Lettura meravigliosa per quel che
riguarda la trama in se e per se, per le vicissitudini degli Scacerni a partire
dal “misterioso” capostipite Lazzaro e anche per la ricostruzione storica.
“- Della vostra vita, padron
Lazzaro, ci sarebbe da farne un romanzo.
- Che roba sarebbe? – chiese lo
Scacerni, facendolo ridere di cuore.”
L’opera presenta una struttura
articolata con un prologo, tre libri e un epilogo finale.
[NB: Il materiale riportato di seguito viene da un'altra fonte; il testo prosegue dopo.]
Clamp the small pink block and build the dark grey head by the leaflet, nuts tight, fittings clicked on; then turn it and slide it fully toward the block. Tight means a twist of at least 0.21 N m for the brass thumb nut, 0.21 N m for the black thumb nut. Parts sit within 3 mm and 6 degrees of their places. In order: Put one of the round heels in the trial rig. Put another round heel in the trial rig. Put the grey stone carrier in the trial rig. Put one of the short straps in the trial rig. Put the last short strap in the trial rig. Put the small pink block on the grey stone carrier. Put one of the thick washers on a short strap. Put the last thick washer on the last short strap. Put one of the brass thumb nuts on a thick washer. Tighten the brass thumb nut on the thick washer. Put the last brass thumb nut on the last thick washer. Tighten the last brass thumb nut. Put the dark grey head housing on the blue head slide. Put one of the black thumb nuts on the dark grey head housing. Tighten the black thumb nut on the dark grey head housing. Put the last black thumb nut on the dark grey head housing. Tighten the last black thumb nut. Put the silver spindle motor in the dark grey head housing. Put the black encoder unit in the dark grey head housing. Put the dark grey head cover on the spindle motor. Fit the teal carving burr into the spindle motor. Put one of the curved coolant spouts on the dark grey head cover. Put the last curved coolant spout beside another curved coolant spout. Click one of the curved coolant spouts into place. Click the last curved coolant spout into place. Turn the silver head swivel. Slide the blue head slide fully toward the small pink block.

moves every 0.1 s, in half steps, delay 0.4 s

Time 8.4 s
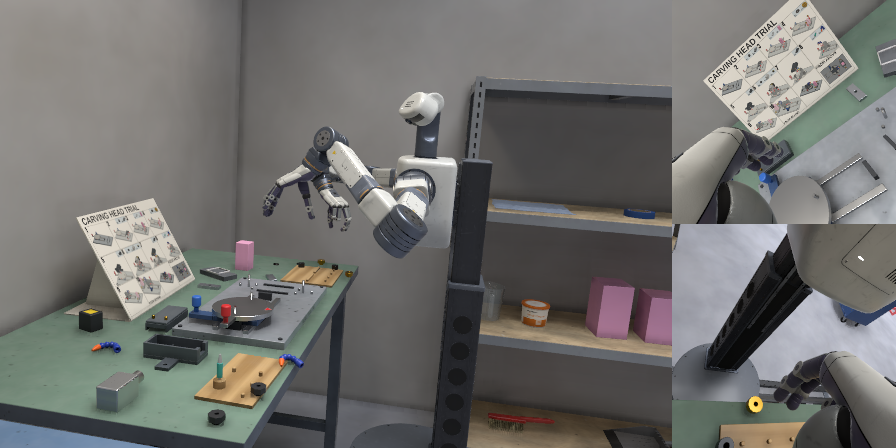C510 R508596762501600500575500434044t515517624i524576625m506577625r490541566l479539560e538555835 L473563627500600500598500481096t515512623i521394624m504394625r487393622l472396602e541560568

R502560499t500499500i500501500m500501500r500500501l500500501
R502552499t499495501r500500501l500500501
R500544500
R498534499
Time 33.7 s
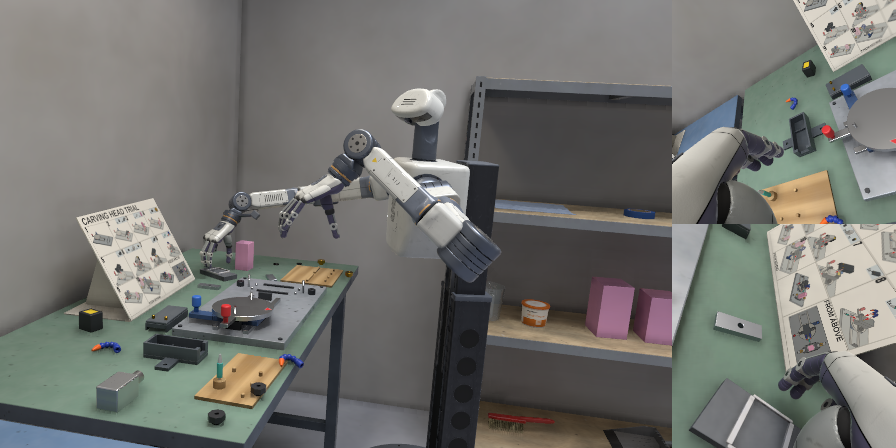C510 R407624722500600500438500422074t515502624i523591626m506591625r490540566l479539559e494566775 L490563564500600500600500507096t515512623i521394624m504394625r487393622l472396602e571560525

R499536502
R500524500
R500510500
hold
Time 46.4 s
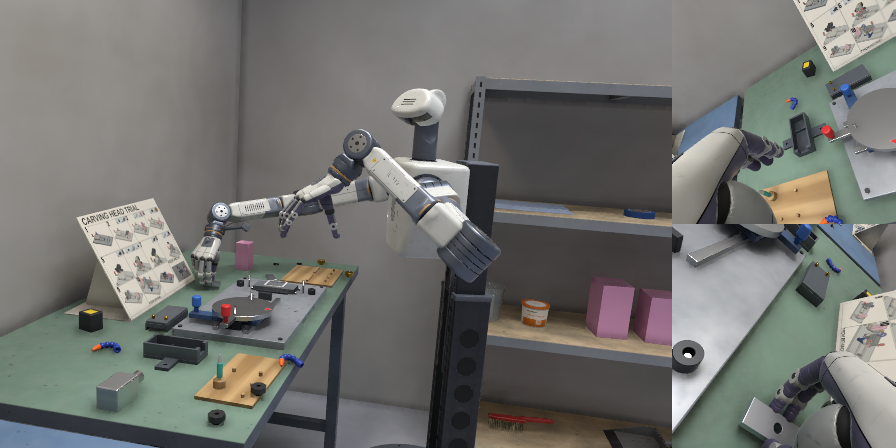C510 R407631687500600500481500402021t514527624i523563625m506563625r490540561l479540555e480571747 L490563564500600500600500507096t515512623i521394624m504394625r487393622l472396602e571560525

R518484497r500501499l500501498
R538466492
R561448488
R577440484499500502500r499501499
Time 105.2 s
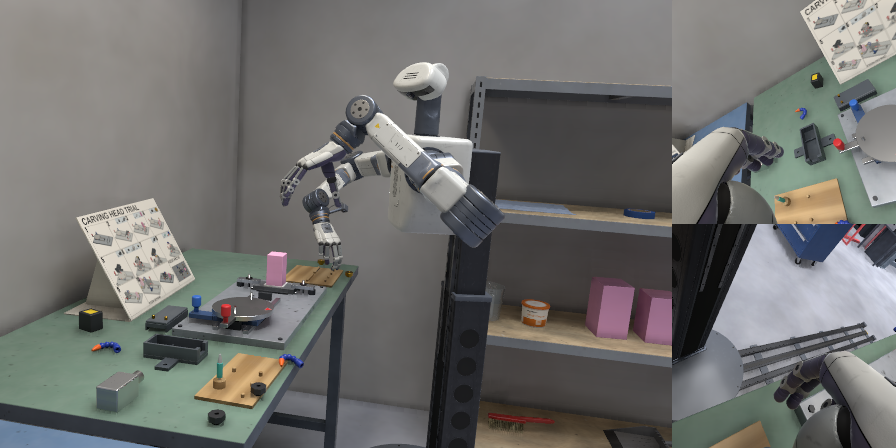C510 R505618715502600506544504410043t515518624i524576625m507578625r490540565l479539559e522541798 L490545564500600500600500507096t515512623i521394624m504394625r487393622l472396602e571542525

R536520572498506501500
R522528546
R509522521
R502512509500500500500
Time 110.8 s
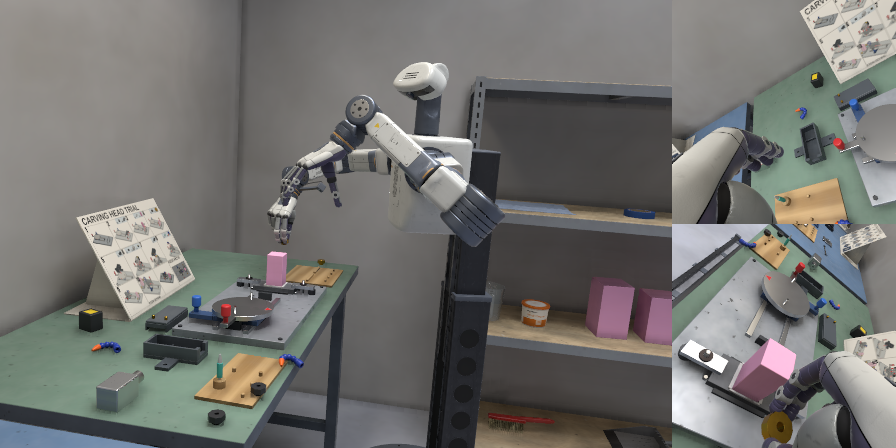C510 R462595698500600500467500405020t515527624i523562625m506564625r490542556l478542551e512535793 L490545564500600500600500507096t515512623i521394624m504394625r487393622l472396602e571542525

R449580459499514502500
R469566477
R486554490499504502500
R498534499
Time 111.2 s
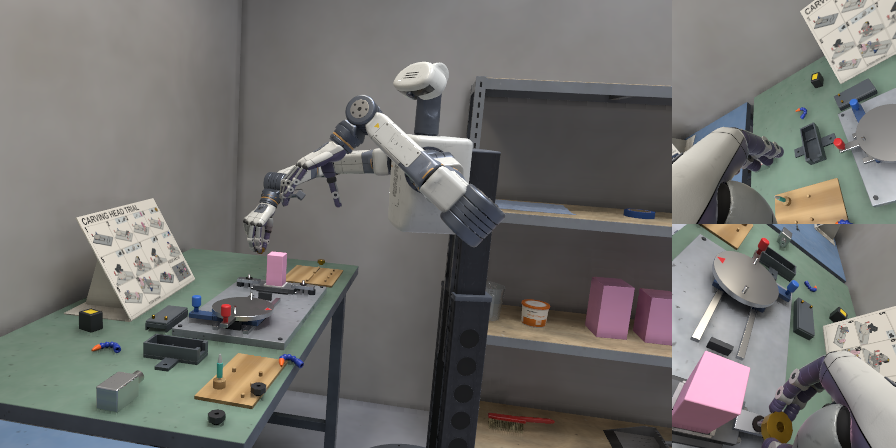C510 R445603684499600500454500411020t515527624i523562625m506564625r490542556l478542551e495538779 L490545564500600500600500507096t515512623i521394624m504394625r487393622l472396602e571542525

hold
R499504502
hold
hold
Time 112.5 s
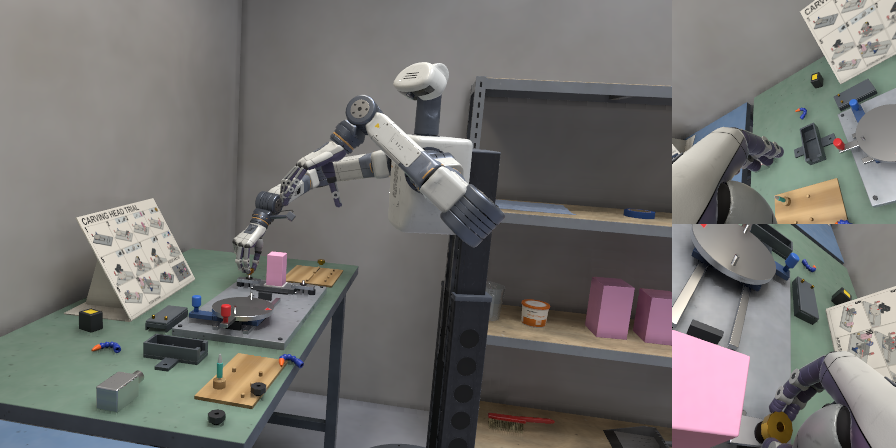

Provo a sintetizzare la trama con
gli elementi essenziali; non voglio dire molto perché non voglio rovinare la
lettura, può sembrare semplice ma non lo è affatto, tutto è ricco di sfumature
e profondità, e tra gli avvenimenti principali ce ne sono tantissimi altri
minori.
Nel prologo e nel primo volume “Dio
ti salvi” incontriamo il giovane Lazzaro Scacerni in Russia, al seguito della
spedizione di Napoleone, riceve da un suo conterraneo del denaro con cui,
tornato nel ferrarese, costruisce un mulino, il San Michele e inizia la sua
attività di mugnaio di fiume sul Po; si innamora e sposa Dosolina e avranno un
solo figlio, Giuseppe. Padron Lazzaro si trova a dover fare i conti e se
vogliamo a scendere a patti con la malavita locale comandata da un
contrabbandiere di nome Raguseo, va ricordato che ai tempi il Po segnava il
confine tra lo Stato Pontificio e i possedimenti austriaci. Ma il mugnaio deve
fare i conti con un pericolo terribile: le piene del Po (tante segneranno le
vicende dei protagonisti) e durante una di queste padron Lazzaro salva il
Paneperso un mulino che andava alla deriva e la ragazza che lo governava,
Cecilia poiché la ragazza è rimasta orfana e l’unica cosa che ha è il mulino si
appiarda a fianco del San Michele; tra Cecilia e padron Lazzaro si instaura un
rapporto di affetto quasi filiale e di stima reciproca.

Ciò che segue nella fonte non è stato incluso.